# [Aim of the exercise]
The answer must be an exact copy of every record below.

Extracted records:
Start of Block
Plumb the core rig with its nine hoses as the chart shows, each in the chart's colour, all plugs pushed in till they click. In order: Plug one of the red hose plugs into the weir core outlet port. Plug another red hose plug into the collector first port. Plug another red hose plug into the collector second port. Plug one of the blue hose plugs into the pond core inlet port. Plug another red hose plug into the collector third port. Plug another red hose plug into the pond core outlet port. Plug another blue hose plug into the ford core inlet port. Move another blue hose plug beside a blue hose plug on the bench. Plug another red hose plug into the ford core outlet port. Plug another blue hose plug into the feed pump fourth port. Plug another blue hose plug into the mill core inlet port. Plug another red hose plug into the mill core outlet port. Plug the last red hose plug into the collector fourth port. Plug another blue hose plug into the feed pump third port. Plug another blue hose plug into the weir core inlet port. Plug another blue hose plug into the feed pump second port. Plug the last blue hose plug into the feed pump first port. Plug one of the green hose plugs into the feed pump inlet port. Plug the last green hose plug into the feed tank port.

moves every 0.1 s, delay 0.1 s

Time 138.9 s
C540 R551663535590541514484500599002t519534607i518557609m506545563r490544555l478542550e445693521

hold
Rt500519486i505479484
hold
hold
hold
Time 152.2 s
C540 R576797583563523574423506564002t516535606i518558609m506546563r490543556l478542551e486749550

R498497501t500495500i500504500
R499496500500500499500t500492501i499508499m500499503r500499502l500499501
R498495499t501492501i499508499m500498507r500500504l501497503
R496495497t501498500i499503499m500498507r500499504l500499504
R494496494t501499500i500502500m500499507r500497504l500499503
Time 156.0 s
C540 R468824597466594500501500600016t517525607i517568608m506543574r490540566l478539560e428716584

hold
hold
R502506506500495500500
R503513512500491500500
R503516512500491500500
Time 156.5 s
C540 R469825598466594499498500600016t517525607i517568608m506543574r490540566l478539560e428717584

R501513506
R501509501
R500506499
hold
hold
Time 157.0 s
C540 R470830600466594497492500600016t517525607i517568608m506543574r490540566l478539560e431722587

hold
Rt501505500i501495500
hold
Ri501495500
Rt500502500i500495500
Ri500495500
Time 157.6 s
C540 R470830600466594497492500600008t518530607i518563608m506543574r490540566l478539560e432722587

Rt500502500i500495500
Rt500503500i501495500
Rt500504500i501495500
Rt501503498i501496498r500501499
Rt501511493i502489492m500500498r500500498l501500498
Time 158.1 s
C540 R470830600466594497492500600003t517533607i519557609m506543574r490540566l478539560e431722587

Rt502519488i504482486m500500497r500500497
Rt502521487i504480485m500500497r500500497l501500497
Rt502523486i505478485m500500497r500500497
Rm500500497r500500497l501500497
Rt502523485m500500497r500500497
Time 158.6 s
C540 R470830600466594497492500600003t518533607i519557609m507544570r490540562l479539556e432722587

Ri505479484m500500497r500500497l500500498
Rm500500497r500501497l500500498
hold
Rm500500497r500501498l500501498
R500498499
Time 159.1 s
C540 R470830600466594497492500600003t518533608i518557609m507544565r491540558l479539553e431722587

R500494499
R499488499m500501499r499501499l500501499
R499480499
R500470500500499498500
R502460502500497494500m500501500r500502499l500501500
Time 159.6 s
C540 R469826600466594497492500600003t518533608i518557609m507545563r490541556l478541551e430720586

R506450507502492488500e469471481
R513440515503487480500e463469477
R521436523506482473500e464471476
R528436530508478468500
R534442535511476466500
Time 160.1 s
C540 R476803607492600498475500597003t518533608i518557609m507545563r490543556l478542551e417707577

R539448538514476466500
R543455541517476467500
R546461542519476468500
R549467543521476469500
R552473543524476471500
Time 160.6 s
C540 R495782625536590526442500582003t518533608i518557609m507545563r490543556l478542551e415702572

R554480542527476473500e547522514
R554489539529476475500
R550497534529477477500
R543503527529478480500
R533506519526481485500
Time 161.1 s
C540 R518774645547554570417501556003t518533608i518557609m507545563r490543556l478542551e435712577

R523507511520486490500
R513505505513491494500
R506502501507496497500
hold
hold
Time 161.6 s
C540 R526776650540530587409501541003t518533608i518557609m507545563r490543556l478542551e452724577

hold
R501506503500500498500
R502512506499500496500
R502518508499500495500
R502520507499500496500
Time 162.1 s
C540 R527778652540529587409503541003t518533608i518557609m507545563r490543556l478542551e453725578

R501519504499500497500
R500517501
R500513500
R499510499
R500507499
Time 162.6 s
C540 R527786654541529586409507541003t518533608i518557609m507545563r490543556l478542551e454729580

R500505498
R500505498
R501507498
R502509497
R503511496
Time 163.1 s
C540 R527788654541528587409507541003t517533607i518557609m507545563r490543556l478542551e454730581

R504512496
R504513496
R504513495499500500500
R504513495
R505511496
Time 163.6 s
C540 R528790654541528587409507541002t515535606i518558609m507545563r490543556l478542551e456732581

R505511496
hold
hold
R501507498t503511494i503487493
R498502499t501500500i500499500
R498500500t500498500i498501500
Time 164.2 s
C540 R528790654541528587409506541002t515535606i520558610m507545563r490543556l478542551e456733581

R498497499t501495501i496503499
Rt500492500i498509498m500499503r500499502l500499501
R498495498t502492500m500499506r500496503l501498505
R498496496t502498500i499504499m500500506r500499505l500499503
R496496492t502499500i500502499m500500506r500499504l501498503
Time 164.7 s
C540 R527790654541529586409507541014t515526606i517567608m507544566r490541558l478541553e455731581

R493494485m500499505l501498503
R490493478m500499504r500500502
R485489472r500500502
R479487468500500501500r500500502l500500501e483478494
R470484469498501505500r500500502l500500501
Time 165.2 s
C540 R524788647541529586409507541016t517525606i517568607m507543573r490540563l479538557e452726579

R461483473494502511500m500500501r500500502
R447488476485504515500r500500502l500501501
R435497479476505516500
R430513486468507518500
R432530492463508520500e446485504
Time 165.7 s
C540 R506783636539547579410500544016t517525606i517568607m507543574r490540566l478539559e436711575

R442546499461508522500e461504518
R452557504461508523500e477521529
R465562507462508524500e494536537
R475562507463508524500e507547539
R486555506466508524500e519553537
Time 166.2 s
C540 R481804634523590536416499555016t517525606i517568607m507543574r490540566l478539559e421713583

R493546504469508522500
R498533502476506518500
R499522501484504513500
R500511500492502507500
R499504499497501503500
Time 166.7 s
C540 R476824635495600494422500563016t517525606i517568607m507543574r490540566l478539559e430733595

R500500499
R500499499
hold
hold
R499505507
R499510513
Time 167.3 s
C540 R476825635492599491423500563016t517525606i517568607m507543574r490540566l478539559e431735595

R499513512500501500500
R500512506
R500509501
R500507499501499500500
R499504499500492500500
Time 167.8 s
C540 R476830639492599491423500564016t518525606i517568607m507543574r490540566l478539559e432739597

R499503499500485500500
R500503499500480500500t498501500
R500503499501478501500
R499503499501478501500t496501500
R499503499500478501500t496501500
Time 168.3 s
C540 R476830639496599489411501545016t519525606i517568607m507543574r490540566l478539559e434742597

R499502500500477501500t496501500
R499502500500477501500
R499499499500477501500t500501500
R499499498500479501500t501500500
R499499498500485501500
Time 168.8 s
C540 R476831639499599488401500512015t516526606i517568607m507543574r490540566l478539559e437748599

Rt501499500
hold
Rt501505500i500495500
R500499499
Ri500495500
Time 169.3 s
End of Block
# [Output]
Plumb the core rig with its nine hoses as the chart shows, each in the chart's colour, all plugs pushed in till they click. In order: Plug one of the red hose plugs into the weir core outlet port. Plug another red hose plug into the collector first port. Plug another red hose plug into the collector second port. Plug one of the blue hose plugs into the pond core inlet port. Plug another red hose plug into the collector third port. Plug another red hose plug into the pond core outlet port. Plug another blue hose plug into the ford core inlet port. Move another blue hose plug beside a blue hose plug on the bench. Plug another red hose plug into the ford core outlet port. Plug another blue hose plug into the feed pump fourth port. Plug another blue hose plug into the mill core inlet port. Plug another red hose plug into the mill core outlet port. Plug the last red hose plug into the collector fourth port. Plug another blue hose plug into the feed pump third port. Plug another blue hose plug into the weir core inlet port. Plug another blue hose plug into the feed pump second port. Plug the last blue hose plug into the feed pump first port. Plug one of the green hose plugs into the feed pump inlet port. Plug the last green hose plug into the feed tank port.

moves every 0.1 s, delay 0.1 s

Time 138.9 s
C540 R551663535590541514484500599002t519534607i518557609m506545563r490544555l478542550e445693521

hold
Rt500519486i505479484
hold
hold
hold
Time 152.2 s
C540 R576797583563523574423506564002t516535606i518558609m506546563r490543556l478542551e486749550

R498497501t500495500i500504500
R499496500500500499500t500492501i499508499m500499503r500499502l500499501
R498495499t501492501i499508499m500498507r500500504l501497503
R496495497t501498500i499503499m500498507r500499504l500499504
R494496494t501499500i500502500m500499507r500497504l500499503
Time 156.0 s
C540 R468824597466594500501500600016t517525607i517568608m506543574r490540566l478539560e428716584

hold
hold
R502506506500495500500
R503513512500491500500
R503516512500491500500
Time 156.5 s
C540 R469825598466594499498500600016t517525607i517568608m506543574r490540566l478539560e428717584

R501513506
R501509501
R500506499
hold
hold
Time 157.0 s
C540 R470830600466594497492500600016t517525607i517568608m506543574r490540566l478539560e431722587

hold
Rt501505500i501495500
hold
Ri501495500
Rt500502500i500495500
Ri500495500
Time 157.6 s
C540 R470830600466594497492500600008t518530607i518563608m506543574r490540566l478539560e432722587

Rt500502500i500495500
Rt500503500i501495500
Rt500504500i501495500
Rt501503498i501496498r500501499
Rt501511493i502489492m500500498r500500498l501500498
Time 158.1 s
C540 R470830600466594497492500600003t517533607i519557609m506543574r490540566l478539560e431722587

Rt502519488i504482486m500500497r500500497
Rt502521487i504480485m500500497r500500497l501500497
Rt502523486i505478485m500500497r500500497
Rm500500497r500500497l501500497
Rt502523485m500500497r500500497
Time 158.6 s
C540 R470830600466594497492500600003t518533607i519557609m507544570r490540562l479539556e432722587

Ri505479484m500500497r500500497l500500498
Rm500500497r500501497l500500498
hold
Rm500500497r500501498l500501498
R500498499
Time 159.1 s
C540 R470830600466594497492500600003t518533608i518557609m507544565r491540558l479539553e431722587

R500494499
R499488499m500501499r499501499l500501499
R499480499
R500470500500499498500
R502460502500497494500m500501500r500502499l500501500
Time 159.6 s
C540 R469826600466594497492500600003t518533608i518557609m507545563r490541556l478541551e430720586

R506450507502492488500e469471481
R513440515503487480500e463469477
R521436523506482473500e464471476
R528436530508478468500
R534442535511476466500
Time 160.1 s
C540 R476803607492600498475500597003t518533608i518557609m507545563r490543556l478542551e417707577

R539448538514476466500
R543455541517476467500
R546461542519476468500
R549467543521476469500
R552473543524476471500
Time 160.6 s
C540 R495782625536590526442500582003t518533608i518557609m507545563r490543556l478542551e415702572

R554480542527476473500e547522514
R554489539529476475500
R550497534529477477500
R543503527529478480500
R533506519526481485500
Time 161.1 s
C540 R518774645547554570417501556003t518533608i518557609m507545563r490543556l478542551e435712577

R523507511520486490500
R513505505513491494500
R506502501507496497500
hold
hold
Time 161.6 s
C540 R526776650540530587409501541003t518533608i518557609m507545563r490543556l478542551e452724577

hold
R501506503500500498500
R502512506499500496500
R502518508499500495500
R502520507499500496500
Time 162.1 s
C540 R527778652540529587409503541003t518533608i518557609m507545563r490543556l478542551e453725578

R501519504499500497500
R500517501
R500513500
R499510499
R500507499
Time 162.6 s
C540 R527786654541529586409507541003t518533608i518557609m507545563r490543556l478542551e454729580

R500505498
R500505498
R501507498
R502509497
R503511496
Time 163.1 s
C540 R527788654541528587409507541003t517533607i518557609m507545563r490543556l478542551e454730581

R504512496
R504513496
R504513495499500500500
R504513495
R505511496
Time 163.6 s
C540 R528790654541528587409507541002t515535606i518558609m507545563r490543556l478542551e456732581

R505511496
hold
hold
R501507498t503511494i503487493
R498502499t501500500i500499500
R498500500t500498500i498501500
Time 164.2 s
C540 R528790654541528587409506541002t515535606i520558610m507545563r490543556l478542551e456733581

R498497499t501495501i496503499
Rt500492500i498509498m500499503r500499502l500499501
R498495498t502492500m500499506r500496503l501498505
R498496496t502498500i499504499m500500506r500499505l500499503
R496496492t502499500i500502499m500500506r500499504l501498503
Time 164.7 s
C540 R527790654541529586409507541014t515526606i517567608m507544566r490541558l478541553e455731581

R493494485m500499505l501498503
R490493478m500499504r500500502
R485489472r500500502
R479487468500500501500r500500502l500500501e483478494
R470484469498501505500r500500502l500500501
Time 165.2 s
C540 R524788647541529586409507541016t517525606i517568607m507543573r490540563l479538557e452726579

R461483473494502511500m500500501r500500502
R447488476485504515500r500500502l500501501
R435497479476505516500
R430513486468507518500
R432530492463508520500e446485504
Time 165.7 s
C540 R506783636539547579410500544016t517525606i517568607m507543574r490540566l478539559e436711575

R442546499461508522500e461504518
R452557504461508523500e477521529
R465562507462508524500e494536537
R475562507463508524500e507547539
R486555506466508524500e519553537
Time 166.2 s
C540 R481804634523590536416499555016t517525606i517568607m507543574r490540566l478539559e421713583

R493546504469508522500
R498533502476506518500
R499522501484504513500
R500511500492502507500
R499504499497501503500
Time 166.7 s
C540 R476824635495600494422500563016t517525606i517568607m507543574r490540566l478539559e430733595

R500500499
R500499499
hold
hold
R499505507
R499510513
Time 167.3 s
C540 R476825635492599491423500563016t517525606i517568607m507543574r490540566l478539559e431735595

R499513512500501500500
R500512506
R500509501
R500507499501499500500
R499504499500492500500
Time 167.8 s
C540 R476830639492599491423500564016t518525606i517568607m507543574r490540566l478539559e432739597

R499503499500485500500
R500503499500480500500t498501500
R500503499501478501500
R499503499501478501500t496501500
R499503499500478501500t496501500
Time 168.3 s
C540 R476830639496599489411501545016t519525606i517568607m507543574r490540566l478539559e434742597

R499502500500477501500t496501500
R499502500500477501500
R499499499500477501500t500501500
R499499498500479501500t501500500
R499499498500485501500
Time 168.8 s
C540 R476831639499599488401500512015t516526606i517568607m507543574r490540566l478539559e437748599

Rt501499500
hold
Rt501505500i500495500
R500499499
Ri500495500
Time 169.3 s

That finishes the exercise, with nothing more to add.